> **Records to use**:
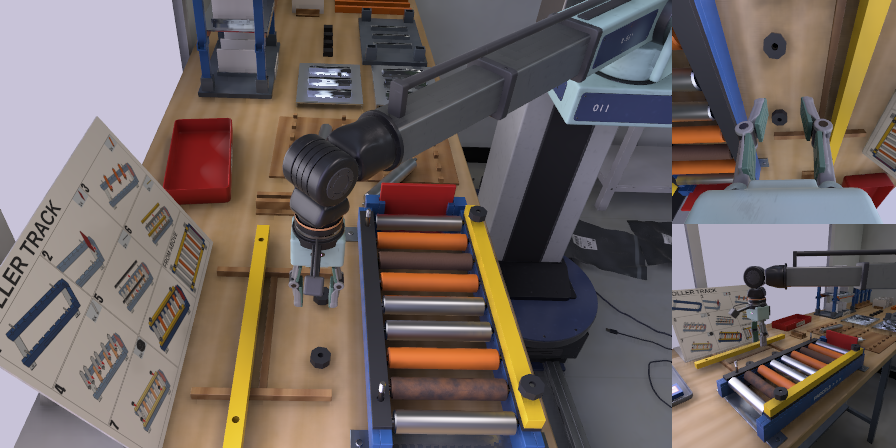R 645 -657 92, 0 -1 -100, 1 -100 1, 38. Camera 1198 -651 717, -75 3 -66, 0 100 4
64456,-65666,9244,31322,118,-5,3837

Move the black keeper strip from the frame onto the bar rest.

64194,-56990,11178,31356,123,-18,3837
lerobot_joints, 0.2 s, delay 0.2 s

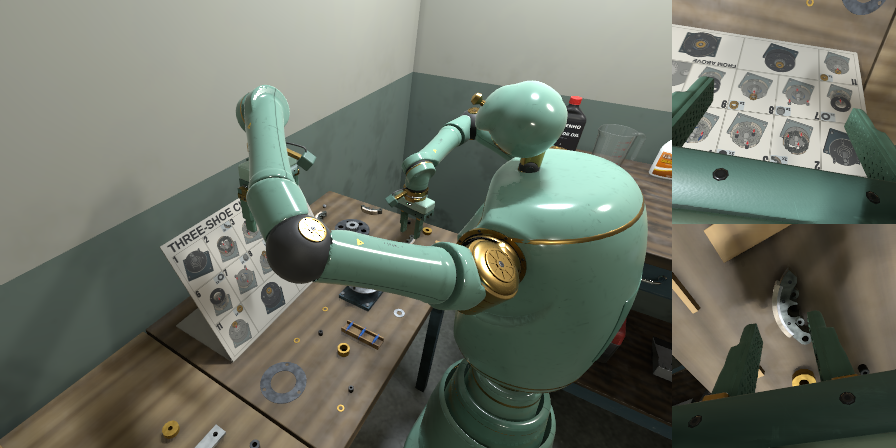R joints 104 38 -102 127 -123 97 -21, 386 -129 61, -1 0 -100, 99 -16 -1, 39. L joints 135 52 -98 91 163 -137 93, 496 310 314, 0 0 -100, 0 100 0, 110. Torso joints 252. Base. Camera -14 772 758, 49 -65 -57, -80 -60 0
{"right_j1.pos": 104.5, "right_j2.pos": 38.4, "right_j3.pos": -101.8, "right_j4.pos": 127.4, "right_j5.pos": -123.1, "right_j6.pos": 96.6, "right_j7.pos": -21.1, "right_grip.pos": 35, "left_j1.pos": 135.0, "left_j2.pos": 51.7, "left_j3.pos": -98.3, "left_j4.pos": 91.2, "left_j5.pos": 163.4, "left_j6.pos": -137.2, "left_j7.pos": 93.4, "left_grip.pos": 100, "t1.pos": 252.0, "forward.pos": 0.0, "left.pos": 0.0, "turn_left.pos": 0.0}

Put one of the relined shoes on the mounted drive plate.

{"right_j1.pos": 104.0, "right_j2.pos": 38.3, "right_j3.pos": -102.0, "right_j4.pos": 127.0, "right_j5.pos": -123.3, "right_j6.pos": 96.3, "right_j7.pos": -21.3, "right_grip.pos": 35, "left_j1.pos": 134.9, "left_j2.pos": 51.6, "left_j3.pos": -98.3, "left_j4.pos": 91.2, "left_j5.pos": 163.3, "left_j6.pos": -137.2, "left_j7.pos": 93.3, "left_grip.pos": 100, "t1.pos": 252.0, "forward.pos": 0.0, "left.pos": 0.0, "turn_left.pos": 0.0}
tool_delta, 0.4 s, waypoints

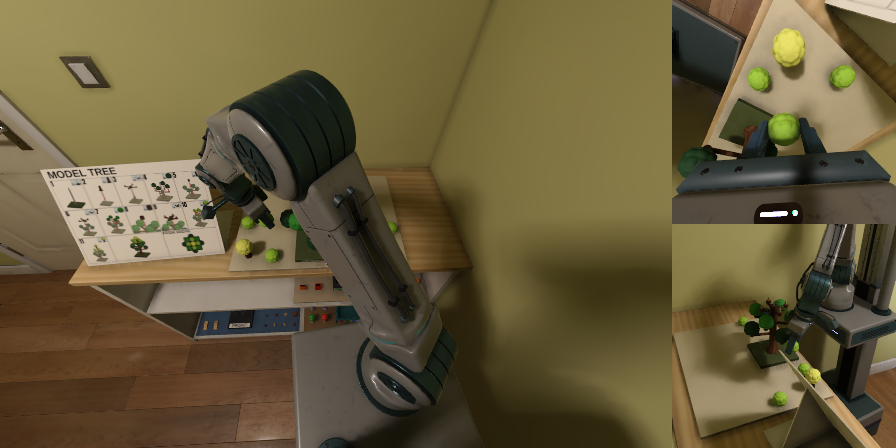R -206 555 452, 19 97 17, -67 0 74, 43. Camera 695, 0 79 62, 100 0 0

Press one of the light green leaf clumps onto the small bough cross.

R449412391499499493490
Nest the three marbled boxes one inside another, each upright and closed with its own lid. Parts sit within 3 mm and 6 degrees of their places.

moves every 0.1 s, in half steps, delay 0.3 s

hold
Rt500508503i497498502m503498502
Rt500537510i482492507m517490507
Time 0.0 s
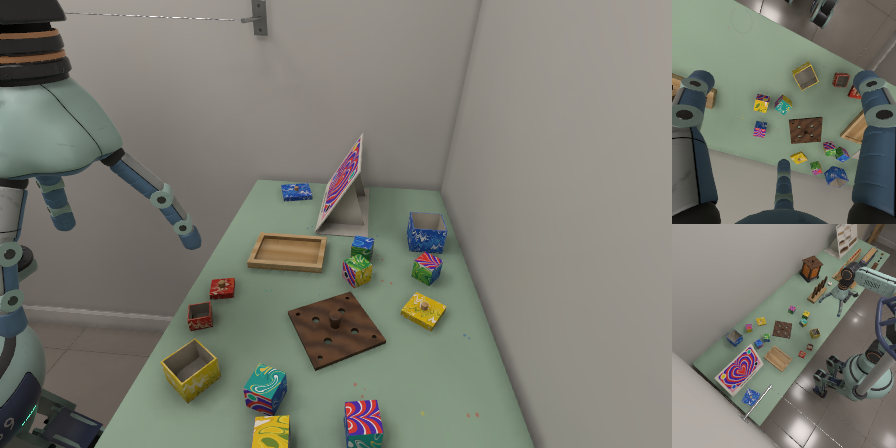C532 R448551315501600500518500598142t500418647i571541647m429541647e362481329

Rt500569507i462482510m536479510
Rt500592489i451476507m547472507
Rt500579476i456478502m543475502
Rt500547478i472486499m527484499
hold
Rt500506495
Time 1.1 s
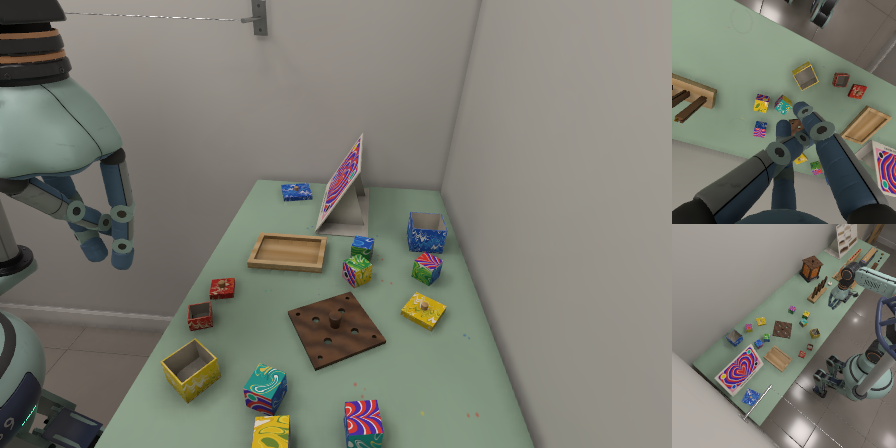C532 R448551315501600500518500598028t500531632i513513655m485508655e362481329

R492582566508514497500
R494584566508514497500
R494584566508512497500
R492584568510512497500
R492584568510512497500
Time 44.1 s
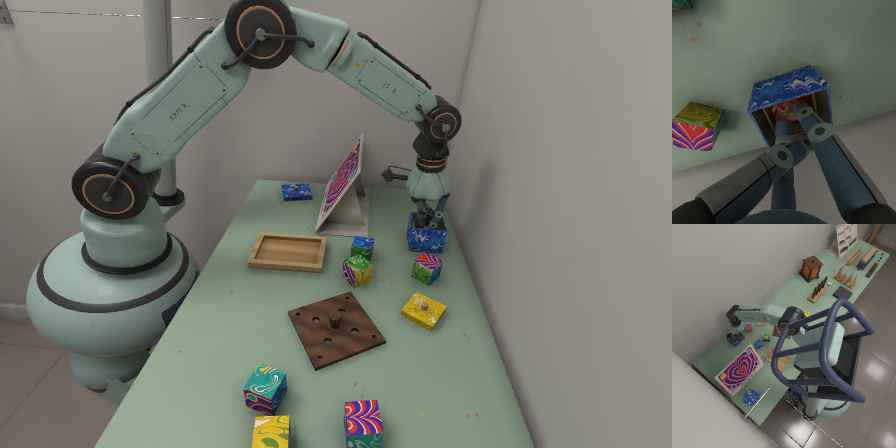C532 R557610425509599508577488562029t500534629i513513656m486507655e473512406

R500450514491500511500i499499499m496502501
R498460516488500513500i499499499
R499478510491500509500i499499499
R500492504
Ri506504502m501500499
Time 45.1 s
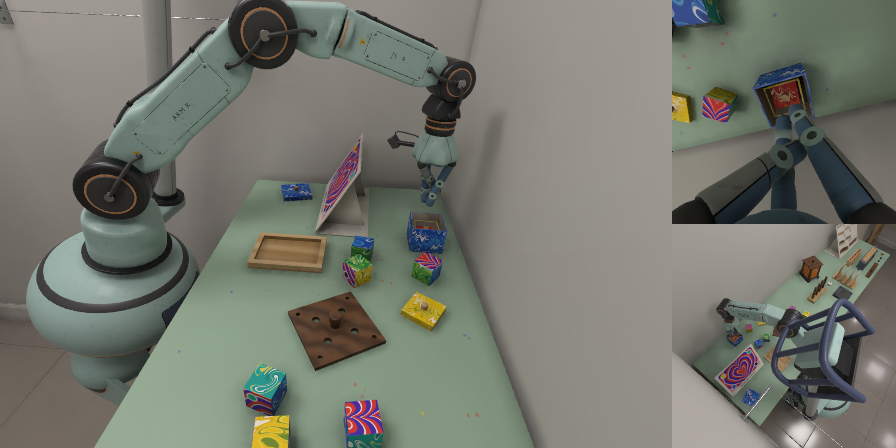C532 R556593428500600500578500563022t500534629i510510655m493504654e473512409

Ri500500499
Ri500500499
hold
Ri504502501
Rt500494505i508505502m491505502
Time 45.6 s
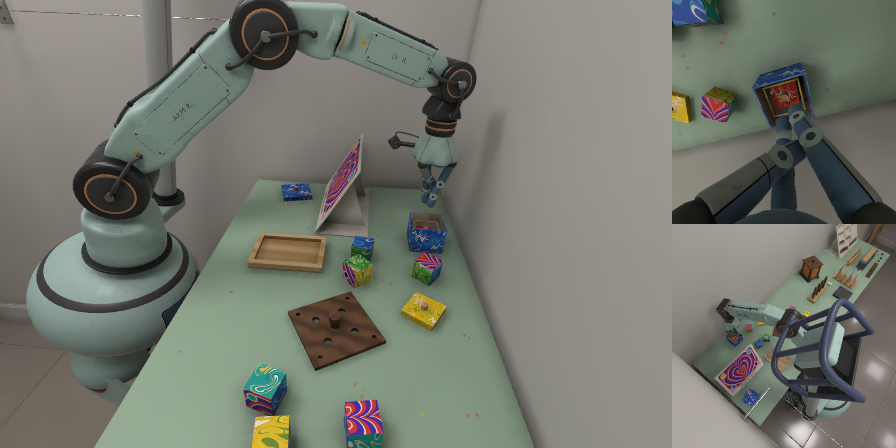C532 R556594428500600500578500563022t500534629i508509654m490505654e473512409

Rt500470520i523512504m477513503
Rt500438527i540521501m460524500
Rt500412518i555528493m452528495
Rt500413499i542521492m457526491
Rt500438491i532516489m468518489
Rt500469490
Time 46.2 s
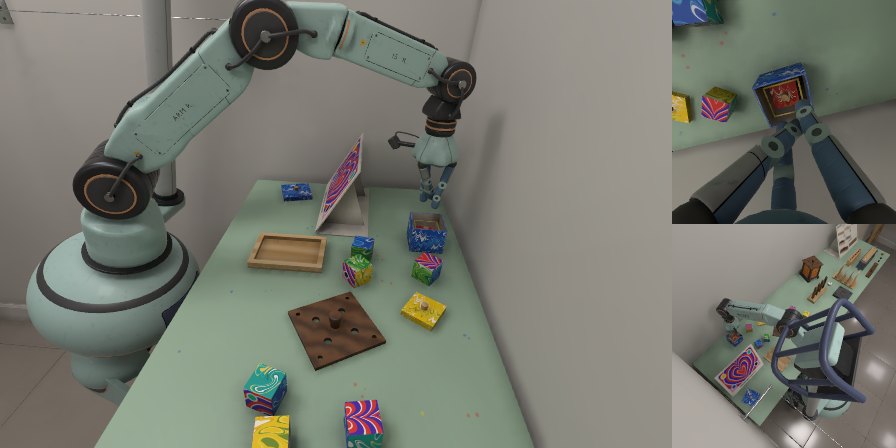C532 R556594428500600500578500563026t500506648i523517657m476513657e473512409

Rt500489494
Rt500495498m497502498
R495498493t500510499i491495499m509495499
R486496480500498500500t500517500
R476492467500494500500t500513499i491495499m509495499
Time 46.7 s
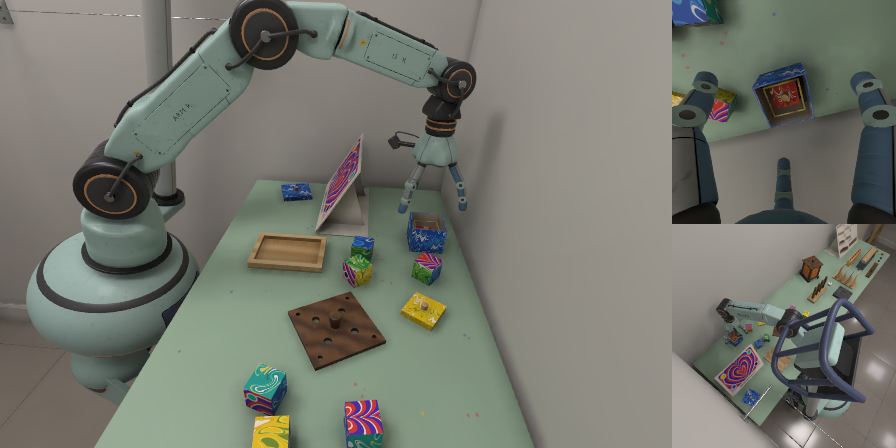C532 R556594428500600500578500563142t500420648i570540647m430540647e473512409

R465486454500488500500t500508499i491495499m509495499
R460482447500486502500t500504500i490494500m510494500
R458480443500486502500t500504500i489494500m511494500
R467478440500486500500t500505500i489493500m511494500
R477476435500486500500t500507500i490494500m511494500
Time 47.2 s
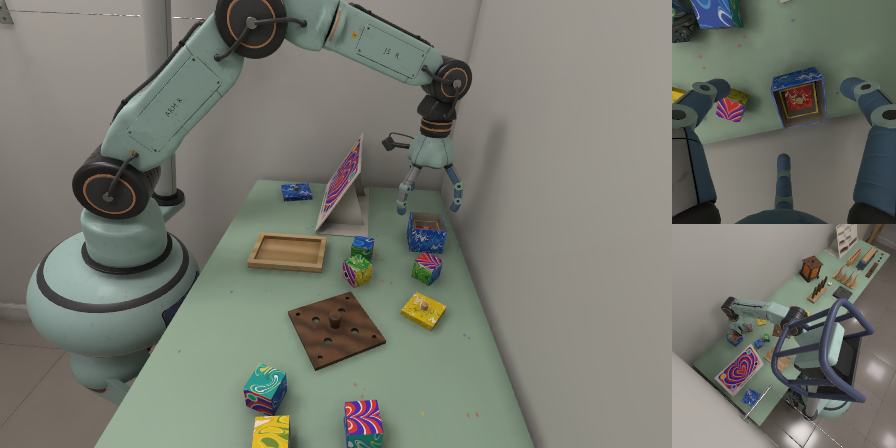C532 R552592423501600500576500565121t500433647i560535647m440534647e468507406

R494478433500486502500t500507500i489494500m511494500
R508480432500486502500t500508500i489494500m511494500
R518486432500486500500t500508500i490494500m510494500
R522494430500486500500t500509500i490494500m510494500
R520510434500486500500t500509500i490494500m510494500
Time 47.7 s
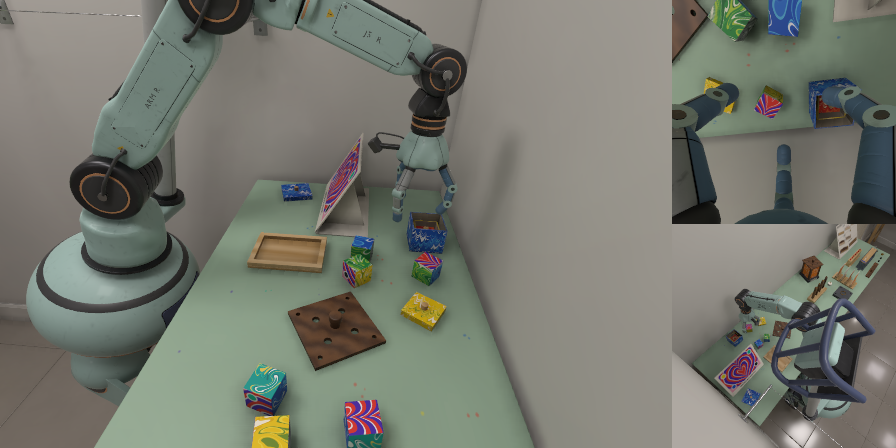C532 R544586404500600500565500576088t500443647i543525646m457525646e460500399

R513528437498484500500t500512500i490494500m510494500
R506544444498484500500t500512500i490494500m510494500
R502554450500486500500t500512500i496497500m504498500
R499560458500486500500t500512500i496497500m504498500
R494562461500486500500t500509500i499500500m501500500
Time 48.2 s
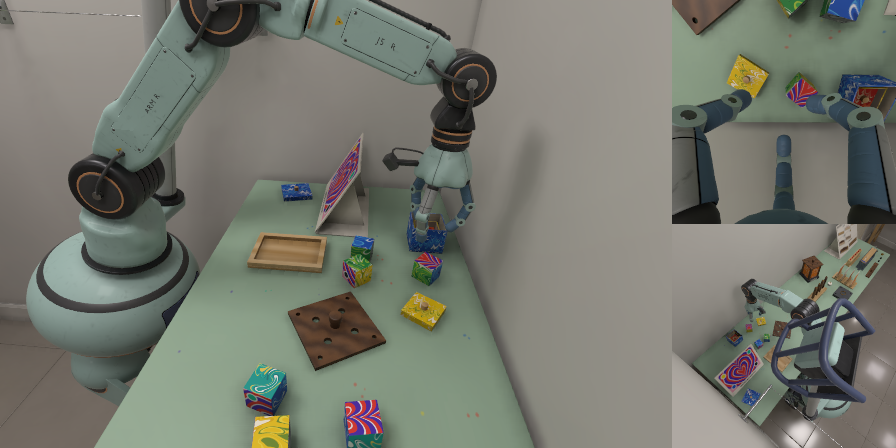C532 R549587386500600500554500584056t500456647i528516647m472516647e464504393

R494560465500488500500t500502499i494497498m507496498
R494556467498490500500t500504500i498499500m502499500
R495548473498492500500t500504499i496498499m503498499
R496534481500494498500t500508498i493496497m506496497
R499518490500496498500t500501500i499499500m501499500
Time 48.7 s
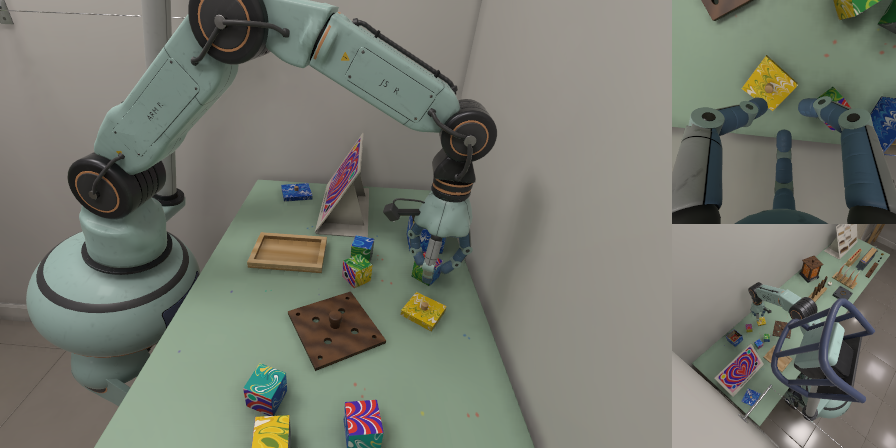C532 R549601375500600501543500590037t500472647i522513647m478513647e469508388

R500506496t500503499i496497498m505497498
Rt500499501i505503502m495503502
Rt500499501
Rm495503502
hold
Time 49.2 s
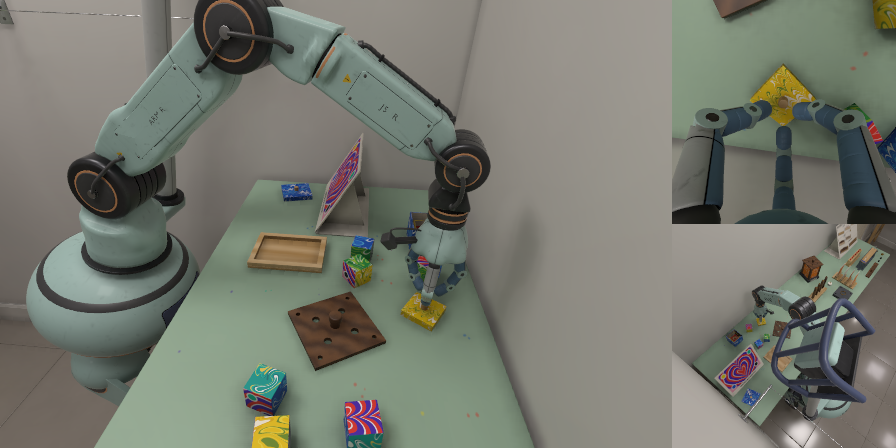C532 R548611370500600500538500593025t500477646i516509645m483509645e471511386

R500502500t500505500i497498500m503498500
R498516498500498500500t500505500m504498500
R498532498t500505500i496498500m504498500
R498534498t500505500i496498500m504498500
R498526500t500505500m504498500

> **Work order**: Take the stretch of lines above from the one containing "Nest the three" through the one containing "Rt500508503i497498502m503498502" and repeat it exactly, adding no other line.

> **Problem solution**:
Nest the three marbled boxes one inside another, each upright and closed with its own lid. Parts sit within 3 mm and 6 degrees of their places.

moves every 0.1 s, in half steps, delay 0.3 s

hold
Rt500508503i497498502m503498502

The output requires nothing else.